Su questo non sono d’accordo il problema non può essere del format mostra o del format cinema (e derivati) ma semmai dei singoli autori; ci sono autori degni e ce ne sono altri meno degni, così come ci sono mostre belle e di estremo approfondimento (basta dare uno sguardo alla programmazione dell’ADK di Berlino) o film inutili.

Poi è vero, in linea di massima i tempi del cinema sono tempi di produzione molto lunghi che consentono di vedere e rivedere il proprio lavoro, di aprirsi molto di più a critiche esterne di colleghi e amici e degli stessi collaboratori/co-autori del film, ma c’è anche da dire che ci sono progetti e ricerche artistiche che hanno tempi biblici e decennali.

Penso di non aver mai visto un film di Wes Anderson e pochi, comunque non recenti, dei Coen, ma credo di aver capito comunque quello che dici sugli antieroi o sui “magnifici perdenti” che è un aggettivo che ho utilizzato anch’io per definire le persone divenute personaggi del mio film, ti posso solo dire che in un momento storico in cui la decrescita sembra l’unica via forse la tendenza di cui parli è abbastanza plausibile.

In questi giorni è uscito un pezzo su Il Manifesto che ha secondo me qualcosa a che fare con quello che stai dicendo tu, Mazzino Montinari diceva che i film visti nella sezione prospettive di Filmmaker (la stessa in cui era selezionato “L’Albero di Trasmissione”) sono sembrati più delle “retrospettive” poiché in qualche modo tutti rivolti con uno sguardo al passato; a mio parere probabilmente anche questa tendenza si potrebbe attribuire al fattore che vede, forse anche sbagliando, la decrescita come unica via.

Figura 1 - Fabrizio Bellomo L'Albero di Trasmissione, still

Figura 1 – Fabrizio Bellomo, “L’Albero di Trasmissione”, still

Figura 2 - Fabrizio Bellomo L'Albero di Trasmissione, still

Figura 2 – Fabrizio Bellomo, “L’Albero di Trasmissione”, still

Hai mai pensato di trarre dalle vicende dei Ciliberti una mostra, provando a sintetizzare, a estrarre, “togliere” da una vicenda tanto carica?

Si certo, ma mi piacerebbe curare una mostra con gli oggetti che producono loro e non fare un progetto su di loro.

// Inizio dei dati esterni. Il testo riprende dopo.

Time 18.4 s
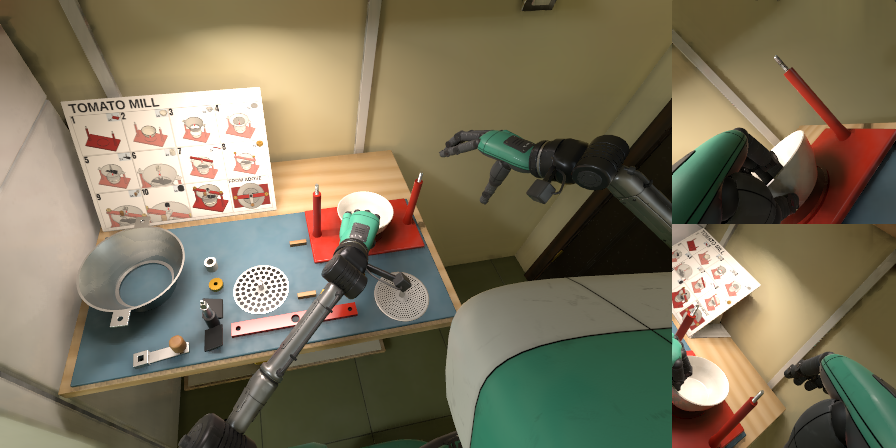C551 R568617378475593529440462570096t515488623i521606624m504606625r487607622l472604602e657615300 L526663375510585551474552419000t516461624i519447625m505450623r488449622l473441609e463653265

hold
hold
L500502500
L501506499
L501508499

Una mostra con gli oggetti realizzati dalla famiglia Ciliberti, a Bari e in un luogo deputato, sarebbe un momento di rivalsa per loro e poi mi piacerebbe perché mi piace quello che fanno, ci sono delle cose fatte in quella famiglia che a mio parere sono ben più interessanti di molta arte contemporanea che vedo in giro.

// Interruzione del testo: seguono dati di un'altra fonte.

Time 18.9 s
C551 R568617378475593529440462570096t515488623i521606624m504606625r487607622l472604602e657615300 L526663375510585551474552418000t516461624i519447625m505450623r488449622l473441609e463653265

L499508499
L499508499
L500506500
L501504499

Io stesso ho acquistato da Simone Ciliberti una sua scultura e come si vede nel film non sono il solo.

Poi a pensarci bene devo ringraziarti per la domanda, perché mi consente di affrontare un argomento che sentivo quando giravamo il film; mentre giravo e montavamo e sceglievamo cosa mostrare delle loro “cose”, ho sempre sentito che l’attività curatoriale, che porto parallelamente avanti insieme a tutto il resto, mi abbia facilitato nella scelta di cosa mostrare e cosa no. Creare i collegamenti fra le varie generazioni dei CIliberti attraverso i loro oggetti è stata assolutamente un’attività curatoriale ed è stata una parte importante nella realizzazione del film.

Mi ricordo molto bene che proprio nel momento in cui stavamo montando e rigirando alcuni fegatelli della parte del film dove appare la struttura di ferro presente nella zona del nonno Rocco, quella in cui si vedono alberi e foglie intrecciarsi, mescolarsi e modificarsi con il ferro della struttura, a Bari al teatro Margherita era in corso una mostra dell’artista indiano Jmmie Durhan, mostra incentrata proprio su questa mescolanza fra mondo naturale e mondo industriale. Ricordo di aver voluto far vedere al montatore del film questa mostra per condividere ancora di più le mie percezioni su quella scena del film: anche questo credo fosse un parallelismo di tipo curatoriale o da ricercatore.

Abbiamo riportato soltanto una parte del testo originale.